Monsieur le ministre des solidarités et de la santé, depuis quelques jours, partout en France, des infirmières et infirmiers anesthésistes font grève : c'est l'arrêt des blocs opératoires et la déprogrammation de nombreuses opérations. Plus généralement, dans les hôpitaux, le manque de reconnaissance, le rythme infernal, la dégradation des conditions de travail, l'épuisement et la démotivation provoquent la multiplication des arrêts maladies et des démissions : l'absentéisme est important et beaucoup de postes sont vacants.
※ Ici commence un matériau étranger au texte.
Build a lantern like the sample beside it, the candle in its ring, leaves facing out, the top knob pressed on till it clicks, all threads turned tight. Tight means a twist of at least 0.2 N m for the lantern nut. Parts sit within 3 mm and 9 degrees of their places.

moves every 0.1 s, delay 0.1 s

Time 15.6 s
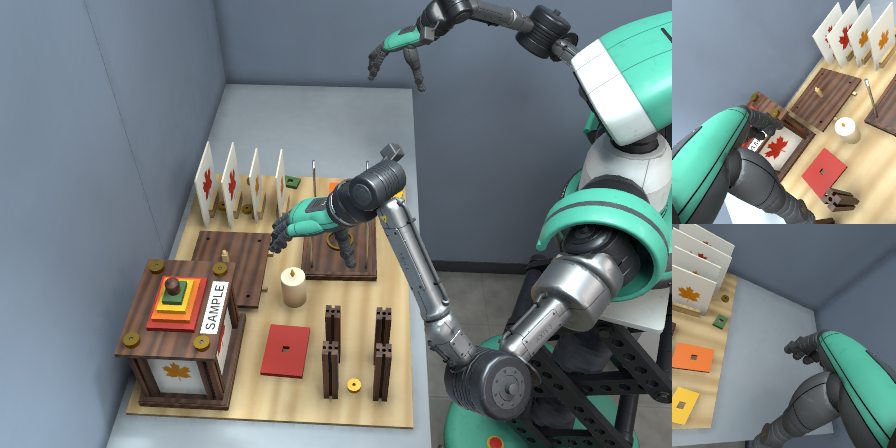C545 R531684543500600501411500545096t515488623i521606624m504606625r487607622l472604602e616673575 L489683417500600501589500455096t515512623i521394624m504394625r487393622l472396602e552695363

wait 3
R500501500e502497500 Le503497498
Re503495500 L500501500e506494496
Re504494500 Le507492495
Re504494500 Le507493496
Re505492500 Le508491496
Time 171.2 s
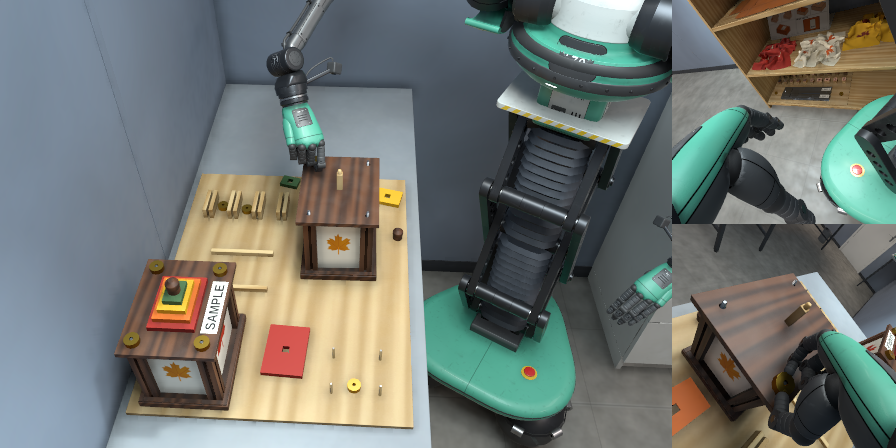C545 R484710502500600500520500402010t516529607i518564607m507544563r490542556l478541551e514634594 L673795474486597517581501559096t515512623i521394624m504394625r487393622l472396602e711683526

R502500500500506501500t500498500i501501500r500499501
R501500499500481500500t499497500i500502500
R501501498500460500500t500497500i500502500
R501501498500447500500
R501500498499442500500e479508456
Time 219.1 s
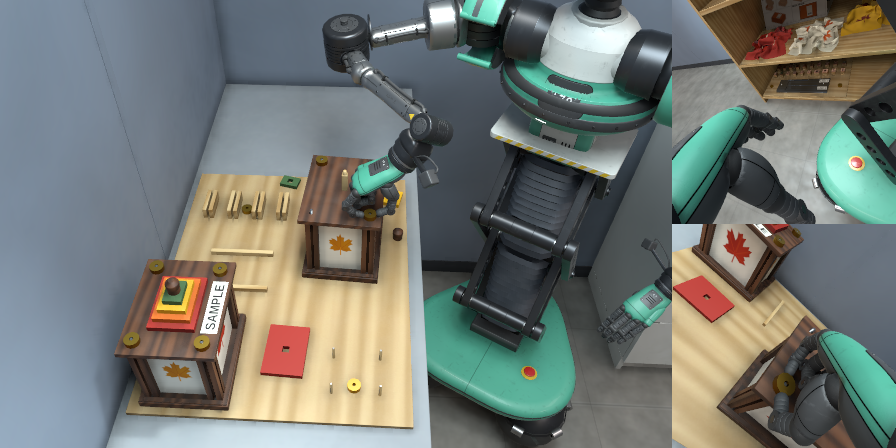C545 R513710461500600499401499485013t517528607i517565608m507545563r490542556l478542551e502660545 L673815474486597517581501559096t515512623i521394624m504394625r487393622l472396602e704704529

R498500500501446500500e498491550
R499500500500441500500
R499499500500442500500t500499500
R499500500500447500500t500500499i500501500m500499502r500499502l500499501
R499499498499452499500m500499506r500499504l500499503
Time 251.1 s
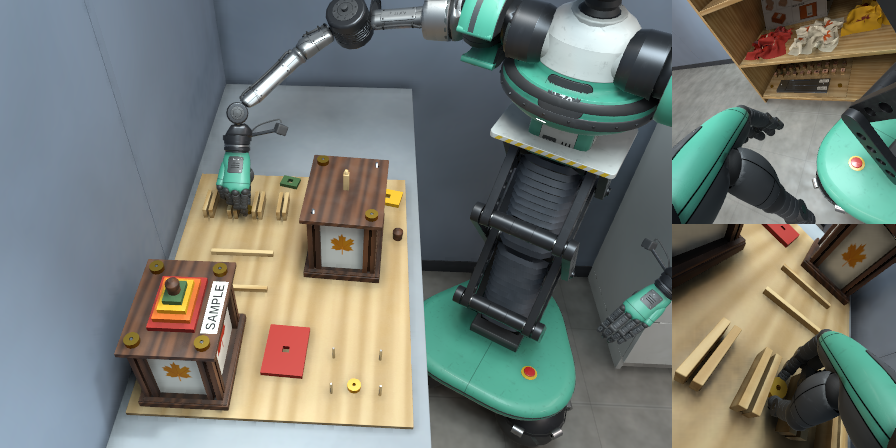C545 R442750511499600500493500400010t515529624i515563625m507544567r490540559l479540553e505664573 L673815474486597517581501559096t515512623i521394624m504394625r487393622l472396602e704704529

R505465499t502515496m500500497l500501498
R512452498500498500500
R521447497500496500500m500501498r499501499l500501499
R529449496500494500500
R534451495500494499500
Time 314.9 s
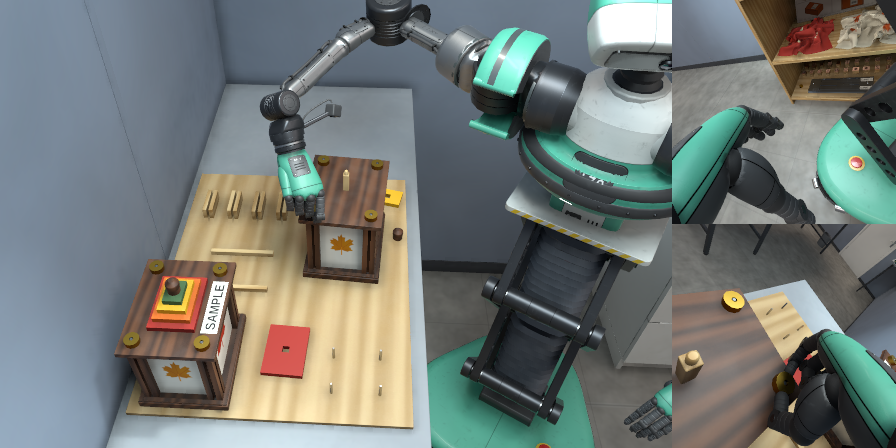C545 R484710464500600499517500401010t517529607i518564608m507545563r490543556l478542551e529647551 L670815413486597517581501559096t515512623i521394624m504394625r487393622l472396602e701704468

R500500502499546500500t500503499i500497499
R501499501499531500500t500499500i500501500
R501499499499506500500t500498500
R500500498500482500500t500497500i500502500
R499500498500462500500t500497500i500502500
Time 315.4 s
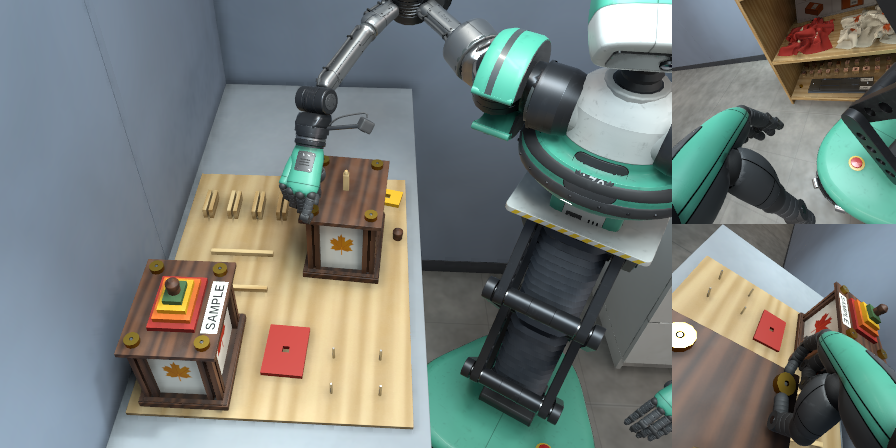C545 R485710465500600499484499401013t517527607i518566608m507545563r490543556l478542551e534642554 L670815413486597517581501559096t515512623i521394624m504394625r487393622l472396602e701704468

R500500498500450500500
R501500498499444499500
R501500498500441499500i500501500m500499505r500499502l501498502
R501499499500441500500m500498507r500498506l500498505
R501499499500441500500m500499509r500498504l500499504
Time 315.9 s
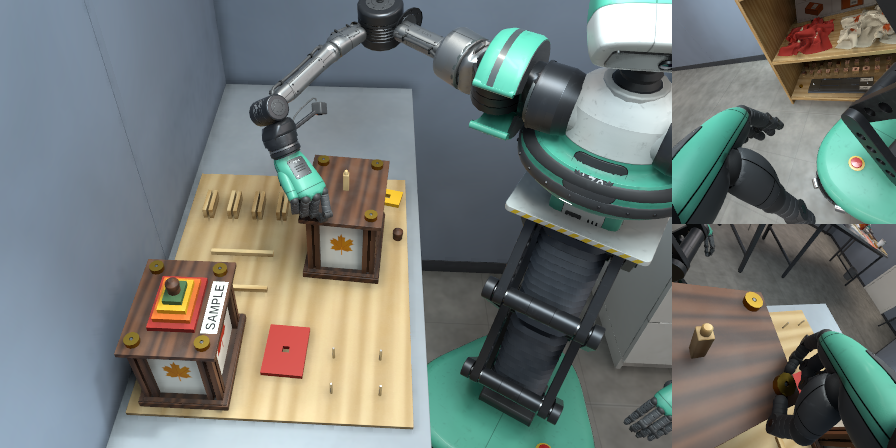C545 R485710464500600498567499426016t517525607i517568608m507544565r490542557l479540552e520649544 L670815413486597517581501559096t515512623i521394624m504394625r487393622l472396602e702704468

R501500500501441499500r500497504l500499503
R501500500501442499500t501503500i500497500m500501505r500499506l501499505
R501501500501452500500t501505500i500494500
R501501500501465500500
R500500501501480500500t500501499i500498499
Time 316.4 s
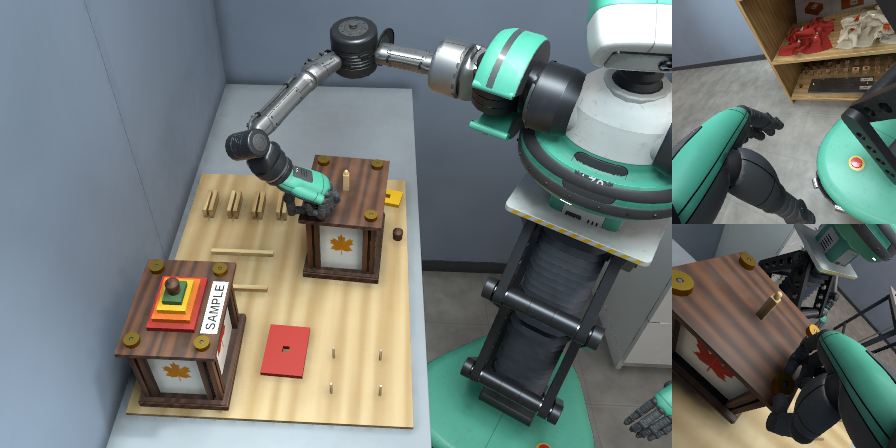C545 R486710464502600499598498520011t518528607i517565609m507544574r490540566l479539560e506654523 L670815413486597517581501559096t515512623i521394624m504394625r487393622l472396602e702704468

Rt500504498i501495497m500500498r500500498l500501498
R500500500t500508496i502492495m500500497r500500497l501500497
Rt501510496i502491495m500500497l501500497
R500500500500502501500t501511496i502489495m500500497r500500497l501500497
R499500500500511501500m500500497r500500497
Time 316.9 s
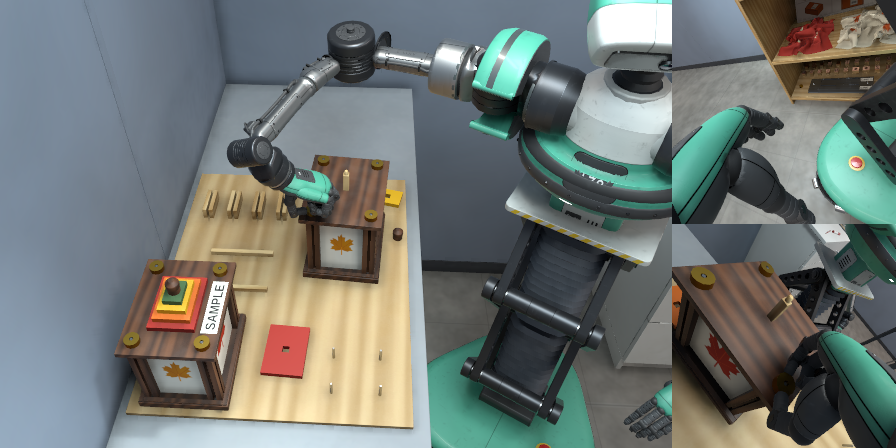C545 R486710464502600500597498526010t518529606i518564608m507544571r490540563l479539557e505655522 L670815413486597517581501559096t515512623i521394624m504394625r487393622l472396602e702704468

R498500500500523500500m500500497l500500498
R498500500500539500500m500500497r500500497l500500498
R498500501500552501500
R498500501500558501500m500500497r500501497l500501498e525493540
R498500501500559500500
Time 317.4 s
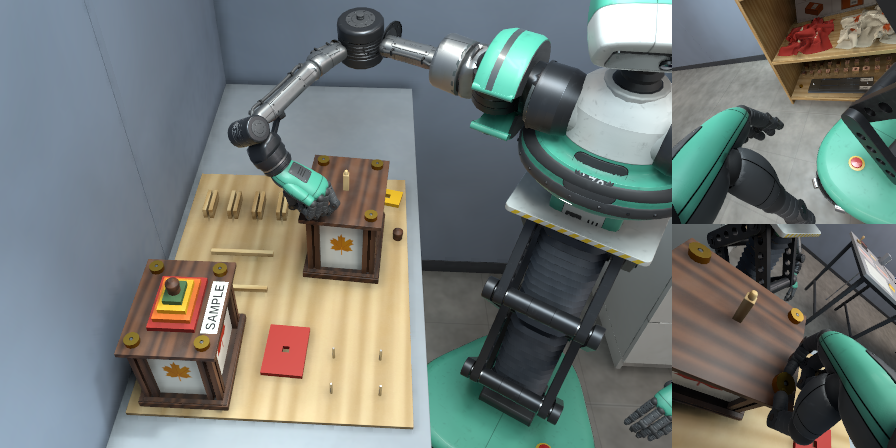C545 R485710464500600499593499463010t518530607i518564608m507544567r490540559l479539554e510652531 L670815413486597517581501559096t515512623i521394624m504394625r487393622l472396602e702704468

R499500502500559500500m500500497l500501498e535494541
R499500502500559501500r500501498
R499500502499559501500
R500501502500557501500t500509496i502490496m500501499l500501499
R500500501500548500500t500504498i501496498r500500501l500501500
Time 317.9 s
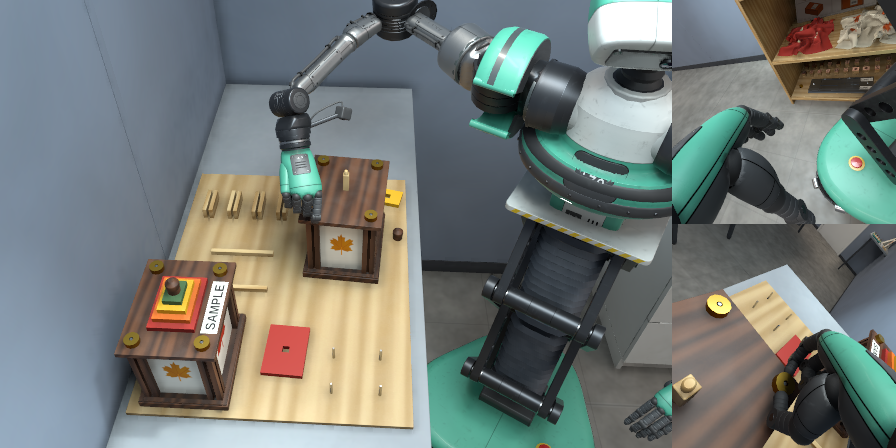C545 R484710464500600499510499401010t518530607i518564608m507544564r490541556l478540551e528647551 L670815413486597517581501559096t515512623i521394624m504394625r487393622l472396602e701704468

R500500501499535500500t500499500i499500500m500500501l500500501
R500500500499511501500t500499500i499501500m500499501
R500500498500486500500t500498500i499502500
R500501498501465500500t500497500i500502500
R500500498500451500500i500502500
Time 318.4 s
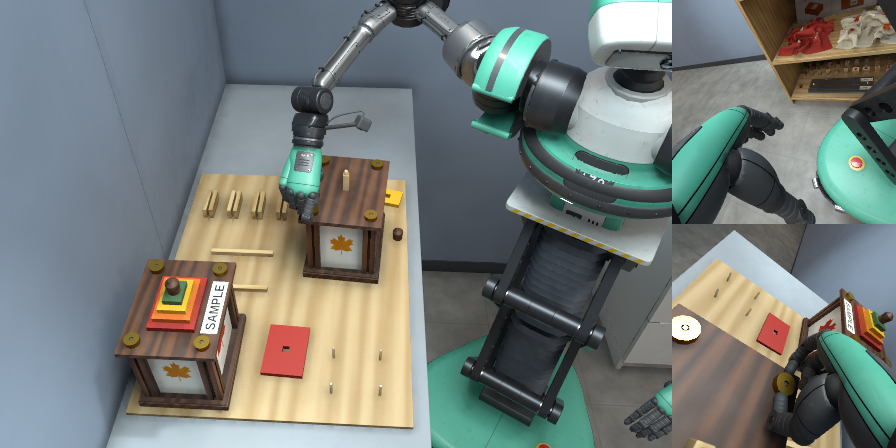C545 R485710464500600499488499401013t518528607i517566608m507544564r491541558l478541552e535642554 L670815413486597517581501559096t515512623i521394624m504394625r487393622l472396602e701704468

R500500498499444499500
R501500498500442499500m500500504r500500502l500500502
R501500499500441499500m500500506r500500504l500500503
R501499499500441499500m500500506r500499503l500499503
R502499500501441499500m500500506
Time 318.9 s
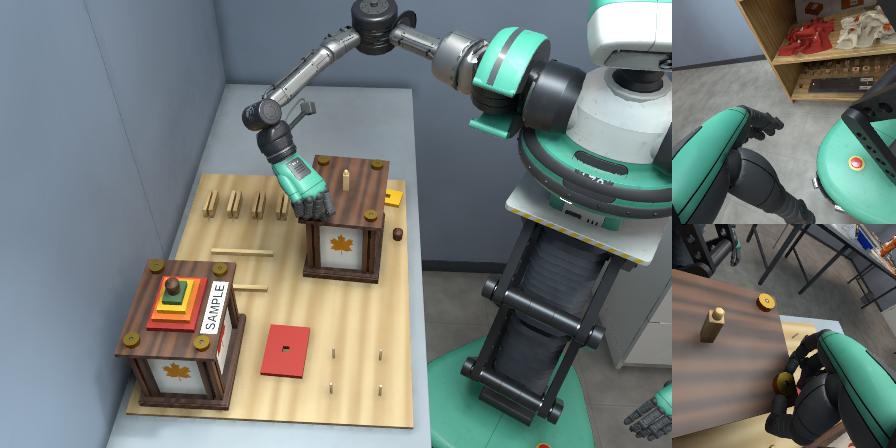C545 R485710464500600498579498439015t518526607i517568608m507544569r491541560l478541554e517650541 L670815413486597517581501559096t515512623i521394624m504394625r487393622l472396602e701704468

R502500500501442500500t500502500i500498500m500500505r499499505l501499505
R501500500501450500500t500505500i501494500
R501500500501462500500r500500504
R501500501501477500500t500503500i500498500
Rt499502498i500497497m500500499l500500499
Les soignants – que je salue – ont été mis à rude épreuve pendant la crise sanitaire, qui a contribué à accélérer cette dégradation, mais n'est pas responsable de tous les maux. Déjà en 2019, un agent hospitalier sur deux ne souhaitait plus exercer jusqu'à la retraite. Ainsi, faute de personnel, les services et les lits sont réduits, des services d'urgences opèrent un tri des patients et vont jusqu'à fermer leurs portes, dans plusieurs régions. Le Conseil scientifique évalue à 20 % le nombre de lits d'hôpitaux fermés, notamment en raison de l'épuisement des soignants : 13 000 lits ont été supprimés en cinq ans.
Pourquoi le Ségur de la santé n'a-t-il pas résolu ces difficultés structurelles et stoppé l'hémorragie d'absentéisme ? Les accords de revalorisation, sans amélioration des conditions de travail, sont-ils à la hauteur des enjeux ?
Pensez-vous qu'il soit suffisant, face à une situation devenue très inquiétante, de prendre des mesures d'urgence, dans l'urgence, sans engager une véritable réforme de notre système de santé ? Une énième enquête sur les difficultés des hôpitaux et des soignants – bien connues, depuis des années – ne peut remplacer une vision stratégique, prenant en compte les besoins en personnel, les attentes des soignants, mais aussi les réalités territoriales, les déserts médicaux, l'accès aux soins rendu difficile au point d'aller jusqu'à une perte de chance pour les patients, et, bien évidemment, la nécessité d'une gestion moins technocratique.